Vozes do campo pedem respostas urgentes

Erivelton chamou atenção para a necessidade de organizar e regularizar a situação de produtores que utilizam áreas próximas a açudes públicos no Ceará, defendendo mais agilidade e equilíbrio por parte dos órgãos responsáveis

Foto: Governo do Ceará

Na edição do programa Sertão Conta Mais, da Sertão TV, a participação do repórter Erivelton Barbosa trouxe à tona uma realidade que precisa deixar de ser apenas discurso e se transformar em ação concreta. O debate girou em torno de temas sensíveis e urgentes para quem vive e sobrevive do campo: regularização de áreas em reservatórios públicos, licenciamento ambiental, multas, dificuldades de produção e, principalmente, o impasse do Garantia-Safra.

Erivelton chamou atenção para a necessidade de organizar e regularizar a situação de produtores que utilizam áreas próximas a açudes públicos no Ceará, defendendo mais agilidade e equilíbrio por parte dos órgãos responsáveis. A crítica central não é contra a preservação ambiental, mas contra a burocracia excessiva, que penaliza o pequeno agricultor enquanto as soluções demoram a chegar.

O Garantia-Safra também entrou no debate. Com centenas de boletos ainda pendentes e incertezas quanto aos repasses, o desestímulo toma conta de quem paga, mas não vê o benefício sair.

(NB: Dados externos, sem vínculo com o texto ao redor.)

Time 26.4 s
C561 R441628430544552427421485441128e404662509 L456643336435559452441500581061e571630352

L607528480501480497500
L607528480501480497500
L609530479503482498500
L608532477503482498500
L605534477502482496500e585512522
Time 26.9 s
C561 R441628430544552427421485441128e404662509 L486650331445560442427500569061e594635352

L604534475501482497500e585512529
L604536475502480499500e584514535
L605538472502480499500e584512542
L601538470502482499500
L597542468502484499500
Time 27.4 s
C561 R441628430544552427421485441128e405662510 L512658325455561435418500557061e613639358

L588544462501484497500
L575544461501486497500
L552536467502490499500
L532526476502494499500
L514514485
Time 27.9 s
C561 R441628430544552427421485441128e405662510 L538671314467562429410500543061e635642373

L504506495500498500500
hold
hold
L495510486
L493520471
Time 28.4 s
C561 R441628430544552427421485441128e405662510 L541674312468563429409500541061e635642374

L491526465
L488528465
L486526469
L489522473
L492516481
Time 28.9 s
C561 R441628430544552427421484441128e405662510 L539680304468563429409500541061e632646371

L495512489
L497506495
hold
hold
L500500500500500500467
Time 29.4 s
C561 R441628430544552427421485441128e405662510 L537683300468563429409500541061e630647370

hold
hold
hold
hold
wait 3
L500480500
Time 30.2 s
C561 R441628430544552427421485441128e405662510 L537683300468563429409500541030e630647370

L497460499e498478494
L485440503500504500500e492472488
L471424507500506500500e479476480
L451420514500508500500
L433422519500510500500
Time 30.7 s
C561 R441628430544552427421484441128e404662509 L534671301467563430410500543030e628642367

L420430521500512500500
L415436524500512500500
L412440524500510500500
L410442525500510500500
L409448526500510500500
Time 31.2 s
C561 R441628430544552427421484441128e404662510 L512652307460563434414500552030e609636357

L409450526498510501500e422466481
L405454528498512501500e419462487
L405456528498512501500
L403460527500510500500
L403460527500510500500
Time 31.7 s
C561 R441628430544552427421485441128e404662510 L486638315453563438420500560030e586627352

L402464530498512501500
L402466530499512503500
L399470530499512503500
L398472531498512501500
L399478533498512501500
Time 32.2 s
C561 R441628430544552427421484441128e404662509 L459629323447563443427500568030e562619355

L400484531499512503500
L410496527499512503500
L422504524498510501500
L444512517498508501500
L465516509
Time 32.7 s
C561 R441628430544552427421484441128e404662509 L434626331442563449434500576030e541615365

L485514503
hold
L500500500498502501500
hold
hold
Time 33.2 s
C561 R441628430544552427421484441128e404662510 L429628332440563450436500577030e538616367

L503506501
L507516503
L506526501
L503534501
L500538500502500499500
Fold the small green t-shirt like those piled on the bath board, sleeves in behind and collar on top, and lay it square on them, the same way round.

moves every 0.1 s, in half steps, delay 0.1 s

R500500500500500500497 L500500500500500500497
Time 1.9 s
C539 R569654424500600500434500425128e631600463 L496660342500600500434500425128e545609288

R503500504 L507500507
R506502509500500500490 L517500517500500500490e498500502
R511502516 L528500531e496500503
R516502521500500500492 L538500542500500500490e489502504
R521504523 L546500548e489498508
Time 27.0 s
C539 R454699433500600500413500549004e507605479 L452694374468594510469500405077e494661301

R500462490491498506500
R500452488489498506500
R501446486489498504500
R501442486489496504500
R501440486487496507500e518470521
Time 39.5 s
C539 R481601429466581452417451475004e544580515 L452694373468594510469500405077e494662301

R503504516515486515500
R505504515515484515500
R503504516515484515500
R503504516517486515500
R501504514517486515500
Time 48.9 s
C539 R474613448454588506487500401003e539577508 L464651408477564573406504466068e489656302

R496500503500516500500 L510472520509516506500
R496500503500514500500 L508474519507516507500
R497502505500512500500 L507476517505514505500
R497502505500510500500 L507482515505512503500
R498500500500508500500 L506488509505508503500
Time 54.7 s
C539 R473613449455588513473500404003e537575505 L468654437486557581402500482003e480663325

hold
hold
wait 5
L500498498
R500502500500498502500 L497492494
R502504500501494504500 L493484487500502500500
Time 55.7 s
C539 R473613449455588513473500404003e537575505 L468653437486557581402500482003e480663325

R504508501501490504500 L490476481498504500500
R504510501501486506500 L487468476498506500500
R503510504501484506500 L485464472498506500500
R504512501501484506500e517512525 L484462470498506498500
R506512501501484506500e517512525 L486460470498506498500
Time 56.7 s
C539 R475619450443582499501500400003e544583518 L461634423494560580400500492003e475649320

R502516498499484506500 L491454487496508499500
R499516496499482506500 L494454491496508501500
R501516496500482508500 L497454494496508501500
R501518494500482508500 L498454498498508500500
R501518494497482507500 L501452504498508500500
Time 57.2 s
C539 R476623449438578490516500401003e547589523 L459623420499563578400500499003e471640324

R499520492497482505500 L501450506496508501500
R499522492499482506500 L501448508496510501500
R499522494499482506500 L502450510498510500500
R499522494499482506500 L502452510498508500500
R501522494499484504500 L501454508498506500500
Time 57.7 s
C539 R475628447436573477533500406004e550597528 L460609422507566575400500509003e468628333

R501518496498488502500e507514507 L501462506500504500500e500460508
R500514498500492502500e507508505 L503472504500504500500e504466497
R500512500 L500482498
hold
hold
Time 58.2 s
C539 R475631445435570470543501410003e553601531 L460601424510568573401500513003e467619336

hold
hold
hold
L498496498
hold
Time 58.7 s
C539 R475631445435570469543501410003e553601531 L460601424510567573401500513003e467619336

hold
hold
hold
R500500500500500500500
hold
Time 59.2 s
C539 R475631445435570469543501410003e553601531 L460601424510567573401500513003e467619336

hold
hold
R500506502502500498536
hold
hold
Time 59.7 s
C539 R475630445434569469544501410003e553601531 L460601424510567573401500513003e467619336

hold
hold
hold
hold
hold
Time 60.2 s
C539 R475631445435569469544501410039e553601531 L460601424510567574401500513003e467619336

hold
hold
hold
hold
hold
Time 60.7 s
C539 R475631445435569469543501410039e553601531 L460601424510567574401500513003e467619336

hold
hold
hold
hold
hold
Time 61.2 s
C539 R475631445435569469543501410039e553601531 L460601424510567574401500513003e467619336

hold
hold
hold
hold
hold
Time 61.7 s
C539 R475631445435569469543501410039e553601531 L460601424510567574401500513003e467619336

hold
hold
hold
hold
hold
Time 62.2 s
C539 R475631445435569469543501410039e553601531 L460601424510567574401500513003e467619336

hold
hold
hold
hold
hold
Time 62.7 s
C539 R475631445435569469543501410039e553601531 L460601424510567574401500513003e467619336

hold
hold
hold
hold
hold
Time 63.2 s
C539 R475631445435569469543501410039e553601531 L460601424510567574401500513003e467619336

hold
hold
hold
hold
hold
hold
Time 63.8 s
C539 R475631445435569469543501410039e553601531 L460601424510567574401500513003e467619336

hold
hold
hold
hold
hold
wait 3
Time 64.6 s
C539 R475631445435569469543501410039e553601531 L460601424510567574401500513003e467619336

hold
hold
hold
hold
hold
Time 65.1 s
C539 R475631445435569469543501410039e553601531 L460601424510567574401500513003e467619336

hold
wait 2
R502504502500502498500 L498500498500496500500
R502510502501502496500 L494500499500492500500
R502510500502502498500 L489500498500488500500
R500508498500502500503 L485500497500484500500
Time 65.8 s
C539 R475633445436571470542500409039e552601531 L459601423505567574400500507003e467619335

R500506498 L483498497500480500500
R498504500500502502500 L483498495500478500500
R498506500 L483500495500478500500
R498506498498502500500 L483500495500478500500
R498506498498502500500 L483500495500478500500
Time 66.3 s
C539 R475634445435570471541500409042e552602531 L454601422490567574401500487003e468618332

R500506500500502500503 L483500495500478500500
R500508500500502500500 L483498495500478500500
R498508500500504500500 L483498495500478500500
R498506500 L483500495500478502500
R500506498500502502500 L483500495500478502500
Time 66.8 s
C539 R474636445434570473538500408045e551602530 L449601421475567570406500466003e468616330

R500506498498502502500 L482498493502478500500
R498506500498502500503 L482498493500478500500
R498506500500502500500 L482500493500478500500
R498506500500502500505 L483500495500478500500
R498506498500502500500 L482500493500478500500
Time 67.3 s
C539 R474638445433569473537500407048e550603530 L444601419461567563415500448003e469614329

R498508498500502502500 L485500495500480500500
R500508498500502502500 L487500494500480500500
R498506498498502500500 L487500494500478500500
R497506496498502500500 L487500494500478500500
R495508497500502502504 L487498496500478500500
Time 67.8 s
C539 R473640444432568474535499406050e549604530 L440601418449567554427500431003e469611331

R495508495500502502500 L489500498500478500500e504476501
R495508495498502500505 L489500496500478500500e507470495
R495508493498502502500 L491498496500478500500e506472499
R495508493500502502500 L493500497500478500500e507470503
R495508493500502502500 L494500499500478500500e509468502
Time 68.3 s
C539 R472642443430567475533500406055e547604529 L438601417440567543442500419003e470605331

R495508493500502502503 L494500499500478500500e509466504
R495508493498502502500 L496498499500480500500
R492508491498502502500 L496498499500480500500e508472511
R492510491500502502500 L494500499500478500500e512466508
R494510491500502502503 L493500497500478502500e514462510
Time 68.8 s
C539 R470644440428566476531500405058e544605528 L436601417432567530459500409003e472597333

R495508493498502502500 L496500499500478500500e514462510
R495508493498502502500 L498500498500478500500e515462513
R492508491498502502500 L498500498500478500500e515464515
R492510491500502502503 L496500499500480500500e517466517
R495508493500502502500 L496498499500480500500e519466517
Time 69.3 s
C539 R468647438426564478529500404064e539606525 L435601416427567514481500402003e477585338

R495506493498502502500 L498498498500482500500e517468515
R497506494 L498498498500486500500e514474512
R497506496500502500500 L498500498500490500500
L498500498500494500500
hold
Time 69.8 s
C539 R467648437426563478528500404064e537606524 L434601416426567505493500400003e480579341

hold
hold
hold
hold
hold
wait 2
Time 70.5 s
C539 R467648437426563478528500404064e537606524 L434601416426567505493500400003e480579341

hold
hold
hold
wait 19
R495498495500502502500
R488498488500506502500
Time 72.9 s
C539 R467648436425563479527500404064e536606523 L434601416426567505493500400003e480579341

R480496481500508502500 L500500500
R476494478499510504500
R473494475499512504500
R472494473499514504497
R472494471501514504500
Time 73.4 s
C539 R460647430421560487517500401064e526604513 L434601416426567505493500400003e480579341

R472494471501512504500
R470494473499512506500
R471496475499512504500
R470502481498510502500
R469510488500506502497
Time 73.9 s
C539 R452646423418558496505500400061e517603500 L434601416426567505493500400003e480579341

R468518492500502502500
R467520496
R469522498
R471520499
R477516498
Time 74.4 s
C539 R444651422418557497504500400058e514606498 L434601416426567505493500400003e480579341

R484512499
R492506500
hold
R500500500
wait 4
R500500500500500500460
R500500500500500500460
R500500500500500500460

Laudos, avaliações e divergências técnicas se arrastam, enquanto o agricultor enfrenta prejuízos reais.

Na sequência, a ouvinte Dora Silva reforçou o sentimento coletivo. Questionou a ausência de políticas públicas mais efetivas para a agricultura familiar em Quixeramobim e cobrou maior presença das lideranças políticas na defesa dos produtores. Sua fala ecoa uma percepção clara: o campo produz, mas recebe pouco apoio; vende barato, mas compra caro; trabalha muito, mas se sente desassistido.

O que se ouviu no programa não foi apenas desabafo. Foi um retrato fiel das angústias de homens e mulheres que sustentam a economia rural. São vozes que pedem organização, políticas mais eficientes e respeito ao pequeno produtor.

Fica o alerta às autoridades municipais, estaduais e federais: o campo precisa de menos burocracia e mais solução. Porque quem vive da terra não pode viver apenas de promessa.